How an LSTM updates its memory
LSTM Gender Prediction
What we are going to see
Today we are going to deep dive into the LSTM circuit. How exactly the calculations work and how LSTM forget the old information and update the new information.
For the sec of clear understanding we are going to go as per 2 sentences
John is a doctor.
Mary is a teacher
So complete sentence became John is a doctor. Mary is a teacher.
Our job is to predict the gender on each word using LSTM
Why I am writing this
One of my junior ask me a question
Heyy I'm reading this blog by colah on LSTM...I have some doubts...
(LSTM Diagram is attached)
So here we have 3 things
1) C(t-1) cell state long term memory
2) H(t-1) info from last iteration
3) Xt current input
Lets say we have 2 sentence
John is a doctor
Mary is a teacher
Now let's say C(t-1) had stored things like
subject=john, gender = male
Current input is Mary...
now model wants to forget gender = male...
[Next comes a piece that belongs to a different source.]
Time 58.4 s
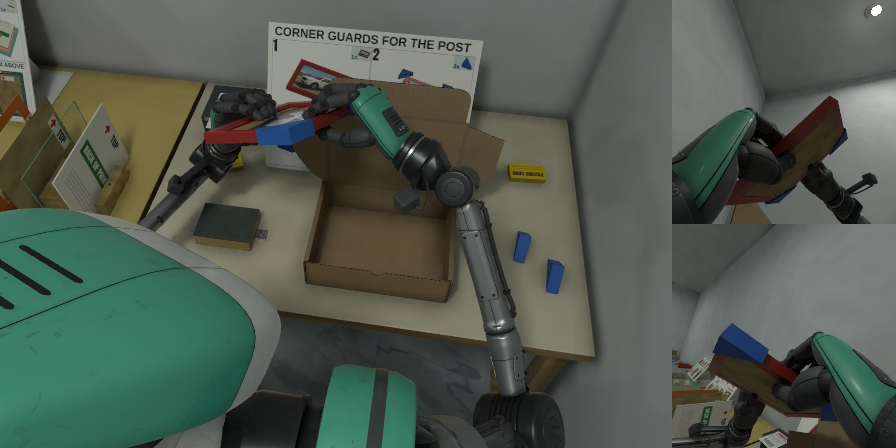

So we take f(W(h(t-1),Xt))...
means we applied sigmoid on current input and past iteration info...
which will generate vector.. let's say [0,1,0,0,1]
then we multiply it with Cell state...
and it will forget some things, remember something based on 0 and 1...
now my que is...
how the hell... it calculated what to remove in cell state
by looking at current input
Understanding how it works is a one thing and explaining it effectively is completely different thing.
So today I am going to try to explain this with the help of this blog and same example. I am also in learning phase, so if any there is any mistake please feel free to address in comment section.
Some thermotical stuff before mathematical
☑️ Pre-requisite: I am assuming you have basic understanding of how LSTM work.
In LSTM we have 3 gates:
Forget Gate - What information should be forget/erase from cell state
Input Gate - What new information should we update in input state
Output Gate - What information from current cell state pass to new hidden state
So, just to be clear output gate doesn't play any role in updating cell state. Cell state is affected by
Forget GateandInput Gate.
Does Forget gate and Input gate have idea what's in cell state ❓
➡️ NOT REALLY ❌
Forget gate never looks at cell state. Lets take a look at equation of forget gate
$$f_t = \sigma \left( W_f \cdot [h_{t-1}, x_t] + b_f \right)$$
If we observe equation carefully C_t-1 previous cell state is not present. It means forget gate does not have any idea about where the gender value stored in memory. It is blind for what present in cell state.
Then question remain same "how did it know what to remove by looking at the input❓"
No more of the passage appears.